ERRECONZERO
from alarm to awakening
di Andrea Ferrante
from alarm to awakening
di Andrea Ferrante
Erreconzero – From alarm to awakening
Andrea Ferrante – regista
Sceneggiatura: Andrea Ferrante, Giorgio Vignali, Vito Schirone
Produzione: Film Found Famili, Novi New, Apulia Film Commission
Erreconzero è un docufilm che sin dai primi fotogrammi del trailer dichiara tutto sè stesso, di quanto forte sarà l’intensità emotiva che accompagnerà l’intera pellicola, ogni suono, ogni sguardo, ogni gesto e ogni parola. Pochi istanti e si è catapultati nel marzo 2020, quando la vita di tutto il mondo cambiò, perché s-travolta da un’ondata di angoscia e morte in cui l’unico salvagente possibile era l’isolamento e tagliare ogni legame con la vita fatta di relazioni.
Quando i contatti umani si fanno rischiosi tutto diventa surreale, si entra in una bolla nella quale siamo rimasti per tanto tempo, troppo.
Erreconzero è stato l’unico riferimento, l’unico indice, l’unico appiglio usato, alle volte, senza comprenderne a pieno il senso, fatto proprio, ma solo sulla fiducia o per sentito dire, un numero che segnava l’approssimarsi o l’allontanarsi della libertà. Da un indice di propagazione del virus è dipesa la vita degli isolati in casa e la morte dei contagiati negli ospedali.
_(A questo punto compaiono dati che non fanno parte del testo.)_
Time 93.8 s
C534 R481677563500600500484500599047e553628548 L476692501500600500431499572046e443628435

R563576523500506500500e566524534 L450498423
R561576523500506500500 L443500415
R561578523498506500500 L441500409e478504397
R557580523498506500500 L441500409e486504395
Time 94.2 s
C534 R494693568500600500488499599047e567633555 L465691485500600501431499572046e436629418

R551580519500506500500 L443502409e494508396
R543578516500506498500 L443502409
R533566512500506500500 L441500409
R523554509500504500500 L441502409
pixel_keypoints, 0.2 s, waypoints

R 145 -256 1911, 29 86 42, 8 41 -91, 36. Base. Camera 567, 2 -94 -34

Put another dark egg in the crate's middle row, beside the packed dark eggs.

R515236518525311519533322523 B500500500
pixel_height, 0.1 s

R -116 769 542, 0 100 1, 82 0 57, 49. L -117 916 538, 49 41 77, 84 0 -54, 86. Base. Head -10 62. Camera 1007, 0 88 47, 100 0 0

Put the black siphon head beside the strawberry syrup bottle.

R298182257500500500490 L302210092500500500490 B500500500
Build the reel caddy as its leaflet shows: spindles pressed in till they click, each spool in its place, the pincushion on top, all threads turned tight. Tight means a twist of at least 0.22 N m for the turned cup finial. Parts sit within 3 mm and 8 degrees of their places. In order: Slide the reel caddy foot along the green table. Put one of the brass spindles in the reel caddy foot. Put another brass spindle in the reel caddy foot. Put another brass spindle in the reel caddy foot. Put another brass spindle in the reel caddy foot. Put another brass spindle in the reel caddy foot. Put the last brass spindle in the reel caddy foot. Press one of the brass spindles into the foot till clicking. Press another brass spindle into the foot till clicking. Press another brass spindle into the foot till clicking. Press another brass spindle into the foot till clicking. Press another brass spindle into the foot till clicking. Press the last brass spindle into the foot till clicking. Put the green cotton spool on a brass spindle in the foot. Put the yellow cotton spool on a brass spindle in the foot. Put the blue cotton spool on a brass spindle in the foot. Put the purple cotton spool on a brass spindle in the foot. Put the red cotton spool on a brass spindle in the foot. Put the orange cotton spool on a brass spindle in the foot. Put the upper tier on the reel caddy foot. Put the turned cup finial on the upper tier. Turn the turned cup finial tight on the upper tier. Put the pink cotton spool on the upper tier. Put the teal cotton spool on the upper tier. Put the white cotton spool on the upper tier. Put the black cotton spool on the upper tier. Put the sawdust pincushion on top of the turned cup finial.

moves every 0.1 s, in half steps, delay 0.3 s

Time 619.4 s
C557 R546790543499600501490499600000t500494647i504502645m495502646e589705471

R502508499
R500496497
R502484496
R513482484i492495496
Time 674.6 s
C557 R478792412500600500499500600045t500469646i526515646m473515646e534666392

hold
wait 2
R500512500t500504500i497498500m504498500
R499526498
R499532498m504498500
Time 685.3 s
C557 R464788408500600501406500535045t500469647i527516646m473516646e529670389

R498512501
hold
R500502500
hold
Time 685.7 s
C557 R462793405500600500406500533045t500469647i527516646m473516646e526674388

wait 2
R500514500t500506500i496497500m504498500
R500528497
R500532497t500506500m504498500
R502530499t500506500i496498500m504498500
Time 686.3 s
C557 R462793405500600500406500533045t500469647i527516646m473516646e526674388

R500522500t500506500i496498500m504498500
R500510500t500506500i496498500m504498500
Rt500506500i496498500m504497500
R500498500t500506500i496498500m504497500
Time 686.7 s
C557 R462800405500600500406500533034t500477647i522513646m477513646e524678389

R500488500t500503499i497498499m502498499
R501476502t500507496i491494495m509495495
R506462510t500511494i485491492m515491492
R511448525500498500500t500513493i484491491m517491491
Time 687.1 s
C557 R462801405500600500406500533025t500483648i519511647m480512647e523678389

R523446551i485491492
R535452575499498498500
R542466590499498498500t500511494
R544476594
Erreconzero è oggi il titolo di questo docufilm di 80 minuti, ma negli anni dell’emergenza sanitaria dovuta alla propagazione del virus, per la popolazione mondiale, è stato un numero troppo alto e per troppo tempo, mietitore di momenti di vita di milioni di persone.
Una sincerità disarmante e rispettosa nelle riprese che non risparmia sondini, lividi, sudore, quello di medici e infermieri che cercano ogni istante di salvare vite, respiri ovattati dietro le mascherine, e quelli in affanno dei pazienti, l’assordante rumore nelle terapie intensive, sterni sbuffanti, dolore e morte.
Ogni immagine apre ferite e rievoca ricordi, e sebbene siano passati anni, le testimonianze catapultano in un clima angosciante, di ritrovata paura, di preoccupazione e incertezza.
Un’onda emotiva tale che ha lasciato una cicatrice traumatica che ci si illude o ci si vuole illudere di aver dimenticato, ma è sufficiente ascoltare il suono delle ambulanze, o la voce registrata del presidente del consiglio per avvertire ancora dentro di noi il dolore che si è provato, il ricordo esatto di quelle settimane, i bollettini giornalieri, le immagini, la paura del contagio, la voglia di gridare e scrivere ovunque, negando la realtà: “Andrà tutto bene”.
L’istinto, nei primi lunghi minuti del docufilm è quello di chiudere gli occhi, così come accade per ogni fotogramma catturato nelle terapie intensive, nelle corsie degli ospedali, per non incontrare lo sguardo dei pazienti e del personale medico, per non vedere aghi, dita, c-pap, sangue, respiri faticosi, per non ricordare vividi i giorni, le settimane e i mesi di prigionia e i bollettini di morte stando chiusi in casa.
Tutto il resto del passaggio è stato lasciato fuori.